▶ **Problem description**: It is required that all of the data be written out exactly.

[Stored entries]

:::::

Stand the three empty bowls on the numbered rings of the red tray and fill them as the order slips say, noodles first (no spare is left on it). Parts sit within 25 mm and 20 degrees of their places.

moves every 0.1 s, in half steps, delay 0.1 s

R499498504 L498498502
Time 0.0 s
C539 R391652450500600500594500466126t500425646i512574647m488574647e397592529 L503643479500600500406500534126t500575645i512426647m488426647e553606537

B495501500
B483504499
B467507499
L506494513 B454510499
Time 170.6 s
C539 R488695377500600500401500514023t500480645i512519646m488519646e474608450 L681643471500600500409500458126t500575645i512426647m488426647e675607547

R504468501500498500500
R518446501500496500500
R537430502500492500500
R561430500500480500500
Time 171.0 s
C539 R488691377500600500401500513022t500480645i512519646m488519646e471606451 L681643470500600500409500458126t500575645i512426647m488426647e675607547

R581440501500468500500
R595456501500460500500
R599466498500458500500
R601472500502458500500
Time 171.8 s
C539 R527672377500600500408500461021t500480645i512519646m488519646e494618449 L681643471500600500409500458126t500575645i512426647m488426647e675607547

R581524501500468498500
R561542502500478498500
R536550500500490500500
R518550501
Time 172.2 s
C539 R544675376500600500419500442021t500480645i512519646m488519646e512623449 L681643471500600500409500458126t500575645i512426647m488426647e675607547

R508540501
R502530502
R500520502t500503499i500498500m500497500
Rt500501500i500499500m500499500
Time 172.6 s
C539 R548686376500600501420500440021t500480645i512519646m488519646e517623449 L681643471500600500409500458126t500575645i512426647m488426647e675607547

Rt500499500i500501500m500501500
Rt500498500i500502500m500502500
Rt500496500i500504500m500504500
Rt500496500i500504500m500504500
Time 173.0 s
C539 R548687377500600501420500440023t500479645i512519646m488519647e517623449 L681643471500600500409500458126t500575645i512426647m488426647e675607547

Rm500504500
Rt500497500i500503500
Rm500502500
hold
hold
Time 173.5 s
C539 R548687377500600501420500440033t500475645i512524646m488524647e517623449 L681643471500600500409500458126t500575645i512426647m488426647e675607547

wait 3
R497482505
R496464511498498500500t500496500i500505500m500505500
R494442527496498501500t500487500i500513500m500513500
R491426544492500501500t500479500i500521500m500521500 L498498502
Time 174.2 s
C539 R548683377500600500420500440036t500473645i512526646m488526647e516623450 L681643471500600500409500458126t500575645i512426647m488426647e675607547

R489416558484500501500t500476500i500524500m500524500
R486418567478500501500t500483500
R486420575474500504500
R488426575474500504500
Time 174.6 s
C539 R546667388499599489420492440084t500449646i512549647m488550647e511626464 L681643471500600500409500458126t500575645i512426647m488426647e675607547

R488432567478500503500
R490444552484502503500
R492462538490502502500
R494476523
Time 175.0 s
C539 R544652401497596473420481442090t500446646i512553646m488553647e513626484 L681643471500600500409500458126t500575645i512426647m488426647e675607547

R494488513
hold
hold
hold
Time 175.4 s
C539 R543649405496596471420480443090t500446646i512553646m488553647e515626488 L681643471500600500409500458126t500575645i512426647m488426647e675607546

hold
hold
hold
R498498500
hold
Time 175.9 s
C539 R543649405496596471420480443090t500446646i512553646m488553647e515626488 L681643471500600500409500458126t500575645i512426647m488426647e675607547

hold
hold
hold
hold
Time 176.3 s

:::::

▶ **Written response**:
Stand the three empty bowls on the numbered rings of the red tray and fill them as the order slips say, noodles first (no spare is left on it). Parts sit within 25 mm and 20 degrees of their places.

moves every 0.1 s, in half steps, delay 0.1 s

R499498504 L498498502
Time 0.0 s
C539 R391652450500600500594500466126t500425646i512574647m488574647e397592529 L503643479500600500406500534126t500575645i512426647m488426647e553606537

B495501500
B483504499
B467507499
L506494513 B454510499
Time 170.6 s
C539 R488695377500600500401500514023t500480645i512519646m488519646e474608450 L681643471500600500409500458126t500575645i512426647m488426647e675607547

R504468501500498500500
R518446501500496500500
R537430502500492500500
R561430500500480500500
Time 171.0 s
C539 R488691377500600500401500513022t500480645i512519646m488519646e471606451 L681643470500600500409500458126t500575645i512426647m488426647e675607547

R581440501500468500500
R595456501500460500500
R599466498500458500500
R601472500502458500500
Time 171.8 s
C539 R527672377500600500408500461021t500480645i512519646m488519646e494618449 L681643471500600500409500458126t500575645i512426647m488426647e675607547

R581524501500468498500
R561542502500478498500
R536550500500490500500
R518550501
Time 172.2 s
C539 R544675376500600500419500442021t500480645i512519646m488519646e512623449 L681643471500600500409500458126t500575645i512426647m488426647e675607547

R508540501
R502530502
R500520502t500503499i500498500m500497500
Rt500501500i500499500m500499500
Time 172.6 s
C539 R548686376500600501420500440021t500480645i512519646m488519646e517623449 L681643471500600500409500458126t500575645i512426647m488426647e675607547

Rt500499500i500501500m500501500
Rt500498500i500502500m500502500
Rt500496500i500504500m500504500
Rt500496500i500504500m500504500
Time 173.0 s
C539 R548687377500600501420500440023t500479645i512519646m488519647e517623449 L681643471500600500409500458126t500575645i512426647m488426647e675607547

Rm500504500
Rt500497500i500503500
Rm500502500
hold
hold
Time 173.5 s
C539 R548687377500600501420500440033t500475645i512524646m488524647e517623449 L681643471500600500409500458126t500575645i512426647m488426647e675607547

wait 3
R497482505
R496464511498498500500t500496500i500505500m500505500
R494442527496498501500t500487500i500513500m500513500
R491426544492500501500t500479500i500521500m500521500 L498498502
Time 174.2 s
C539 R548683377500600500420500440036t500473645i512526646m488526647e516623450 L681643471500600500409500458126t500575645i512426647m488426647e675607547

R489416558484500501500t500476500i500524500m500524500
R486418567478500501500t500483500
R486420575474500504500
R488426575474500504500
Time 174.6 s
C539 R546667388499599489420492440084t500449646i512549647m488550647e511626464 L681643471500600500409500458126t500575645i512426647m488426647e675607547

R488432567478500503500
R490444552484502503500
R492462538490502502500
R494476523
Time 175.0 s
C539 R544652401497596473420481442090t500446646i512553646m488553647e513626484 L681643471500600500409500458126t500575645i512426647m488426647e675607547

R494488513
hold
hold
hold
Time 175.4 s
C539 R543649405496596471420480443090t500446646i512553646m488553647e515626488 L681643471500600500409500458126t500575645i512426647m488426647e675607546

hold
hold
hold
R498498500
hold
Time 175.9 s
C539 R543649405496596471420480443090t500446646i512553646m488553647e515626488 L681643471500600500409500458126t500575645i512426647m488426647e675607547

hold
hold
hold
hold
Time 176.3 s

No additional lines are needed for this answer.